[History of the United Netherlands 1584-1609 by John Lothrop Motley]@TWC D-Link bookHistory of the United Netherlands 1584-1609 CHAPTER XIX 64/76
"Finding it to come thus scantily," said Howard, "it breeds a marvellous alteration among them." But more dangerous than the pestilence or the discontent was the misunderstanding which existed at the moment between the leading admirals of the English fleet.
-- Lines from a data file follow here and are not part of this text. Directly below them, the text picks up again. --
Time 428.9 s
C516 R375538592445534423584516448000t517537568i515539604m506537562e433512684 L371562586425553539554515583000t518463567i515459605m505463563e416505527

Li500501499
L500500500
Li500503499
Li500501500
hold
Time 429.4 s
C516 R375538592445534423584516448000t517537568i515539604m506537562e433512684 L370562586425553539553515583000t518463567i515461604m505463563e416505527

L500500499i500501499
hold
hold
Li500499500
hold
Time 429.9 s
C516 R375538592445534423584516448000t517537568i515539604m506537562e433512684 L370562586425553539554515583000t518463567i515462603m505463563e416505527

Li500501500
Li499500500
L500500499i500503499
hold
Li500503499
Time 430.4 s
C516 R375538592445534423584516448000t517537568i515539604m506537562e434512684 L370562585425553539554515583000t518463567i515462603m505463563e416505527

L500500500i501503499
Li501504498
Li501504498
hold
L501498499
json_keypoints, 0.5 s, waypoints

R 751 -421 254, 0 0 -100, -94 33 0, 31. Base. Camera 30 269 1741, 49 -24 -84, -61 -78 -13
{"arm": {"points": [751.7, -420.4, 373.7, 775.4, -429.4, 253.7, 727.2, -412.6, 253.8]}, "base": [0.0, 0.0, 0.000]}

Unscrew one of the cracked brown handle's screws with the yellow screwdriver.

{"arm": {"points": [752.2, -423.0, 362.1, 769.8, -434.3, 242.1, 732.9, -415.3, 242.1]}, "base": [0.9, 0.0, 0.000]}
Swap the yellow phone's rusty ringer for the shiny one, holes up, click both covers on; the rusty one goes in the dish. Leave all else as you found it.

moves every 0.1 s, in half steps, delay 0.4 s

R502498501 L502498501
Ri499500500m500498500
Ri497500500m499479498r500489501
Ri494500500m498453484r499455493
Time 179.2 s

Not only was Seymour angry with Howard, but Hawkins and Frobisher were at daggers drawn with Drake; and Sir Martin--if contemporary, affidavits can be trusted--did not scruple to heap the most virulent abuse upon Sir Francis, calling him, in language better fitted for the forecastle than the quarter-deck, a thief and a coward, for appropriating the ransom for Don Pedro Valdez in which both Frobisher and Hawkins claimed at least an equal share with himself. And anxious enough was the Lord-Admiral with his sailors perishing by pestilence, with many of his ships so weakly manned that as Lord Henry Seymour declared there were not mariners enough to weigh the anchors, and with the great naval heroes, on whose efforts the safety of the realm depended, wrangling like fisherwomen among themselves, when rumours came, as they did almost daily, of the return of the Spanish Armada, and of new demonstrations on the part of Farnese.
He was naturally unwilling that the fruits of English valour on the seas should now be sacrificed by the false economy of the government.
He felt that, after all that had been endured and accomplished, the Queen and her counsellors were still capable of leaving England at the mercy of a renewed attempt, "I know not what you think at the court," said he; "but I think, and so do all here, that there cannot be too great forces maintained for the next five or six weeks.
God knoweth whether the Spanish fleet will not, after refreshing themselves in Norway; Denmark, and the Orkneys, return.